Daniel Yaw Domelevo
The Auditor-General is stunned at the slow pace of progress made by his team conducting a forensic audit of the fire outbreak at the Central Medical Stores in 2015.
Daniel Yaw Domelevo says after eight weeks of investigation, the forensic team is getting “closer” to gathering key evidence to hold officers responsible but he is worried at the snail-paced progress.
“We were expecting that the exercise should last about 12 to 14 weeks but we underrated the speed at which it would go. The speed is much, much slower than what we thought it could be, rightly so because the audit has delayed…,” Mr. Domelevo said in an interview aired on “Corruption Watch”, a segment on the Super Morning Show on Joy FM, Wednesday, May 2, 2018.

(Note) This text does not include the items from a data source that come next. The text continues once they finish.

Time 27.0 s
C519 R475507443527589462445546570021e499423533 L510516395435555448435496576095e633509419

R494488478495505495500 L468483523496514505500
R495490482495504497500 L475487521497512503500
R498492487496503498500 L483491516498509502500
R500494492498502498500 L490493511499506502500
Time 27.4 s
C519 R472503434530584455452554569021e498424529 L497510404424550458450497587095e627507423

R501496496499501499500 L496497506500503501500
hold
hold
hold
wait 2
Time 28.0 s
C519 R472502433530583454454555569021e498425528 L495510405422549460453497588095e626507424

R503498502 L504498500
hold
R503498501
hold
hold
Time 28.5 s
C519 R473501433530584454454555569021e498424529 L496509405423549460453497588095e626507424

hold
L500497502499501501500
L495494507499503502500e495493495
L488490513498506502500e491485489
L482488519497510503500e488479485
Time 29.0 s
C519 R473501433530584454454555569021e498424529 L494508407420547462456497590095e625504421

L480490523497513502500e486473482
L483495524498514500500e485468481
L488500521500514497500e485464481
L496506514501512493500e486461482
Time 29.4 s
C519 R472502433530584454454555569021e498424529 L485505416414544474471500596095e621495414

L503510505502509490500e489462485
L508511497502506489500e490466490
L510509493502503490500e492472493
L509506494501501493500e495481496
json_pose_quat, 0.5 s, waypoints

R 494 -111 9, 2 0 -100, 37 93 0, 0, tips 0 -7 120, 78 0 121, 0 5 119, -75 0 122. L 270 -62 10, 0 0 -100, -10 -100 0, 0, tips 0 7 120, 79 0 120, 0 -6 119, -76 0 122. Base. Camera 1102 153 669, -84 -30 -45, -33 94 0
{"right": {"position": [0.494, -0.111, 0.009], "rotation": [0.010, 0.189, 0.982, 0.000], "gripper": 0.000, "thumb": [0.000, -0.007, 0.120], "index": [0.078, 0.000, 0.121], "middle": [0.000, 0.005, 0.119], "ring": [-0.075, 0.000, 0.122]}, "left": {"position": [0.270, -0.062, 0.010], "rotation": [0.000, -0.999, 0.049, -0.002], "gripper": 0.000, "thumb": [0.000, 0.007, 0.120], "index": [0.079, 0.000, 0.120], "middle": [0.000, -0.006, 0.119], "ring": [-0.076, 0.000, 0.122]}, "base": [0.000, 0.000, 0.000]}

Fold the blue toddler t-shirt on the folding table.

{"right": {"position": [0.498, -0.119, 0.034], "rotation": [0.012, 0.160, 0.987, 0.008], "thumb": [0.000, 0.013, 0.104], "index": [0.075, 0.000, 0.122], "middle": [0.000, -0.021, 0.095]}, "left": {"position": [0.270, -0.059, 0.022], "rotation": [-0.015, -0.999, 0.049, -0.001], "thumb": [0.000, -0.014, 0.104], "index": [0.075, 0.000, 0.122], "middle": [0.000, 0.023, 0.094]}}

The Auditor General’s Department outsourced the contract to a private firm to conduct a forensic audit into the CMS fire and produce significant findings enough for the Attorney-General to begin prosecution of the suspects as well as their collaborators in the suspected arson.
However, Mr. Domelevo is shocked at “…the pace at which things have moved.
“I’ve been surprised myself…,” he conceded.
The fire occurred a day before a planned action to bring sanity to the Store’s management systems following revelations of malpractices and irregularities there.
Medical supplies estimated at $80 million at the time, were all destroyed in the fire that took almost three days to bring under control.
The Auditor General had hinted in November 2017 that the task of conducting a forensic audit into the inferno would be daunting because, much of the evidence that would yield the anticipated results, had been cleared from the scene on the orders of the ex-Minister of Health, Alex Segbefia.
The investigators have now resorted to retrieving data from the preceding year, 2014, to guide them estimate the data needed, Mr. Domelevo revealed.
Unlike the situation where there is available documentation to be interrogated in the alleged corruption, in the case of the CMS incident all the documents have been burnt, he said.
“Whenever we are doing a forensic audit, the idea is to hold somebody accountable; forensic audit is not like financial audit where you want to express opinions…but we don’t have all the information we need,” he explained further.
He noted: “This is a case in which we are going to hold people accountable, you go to court and you don’t have all your information right, they [court] will just throw you out… so we are going back to 2014 figures and see what was the stock level according to the records, so we’ll pick that record which they have…”.
He, however, expressed confidence in the progress made so far as he said some officials involved in the alleged inferno, are assisting with information.
“But fortunately we have made progress [because] some of the officers involved when the fire broke out, we are able to identify them and they have helped us to retrieve a lot of documents which the auditors require.”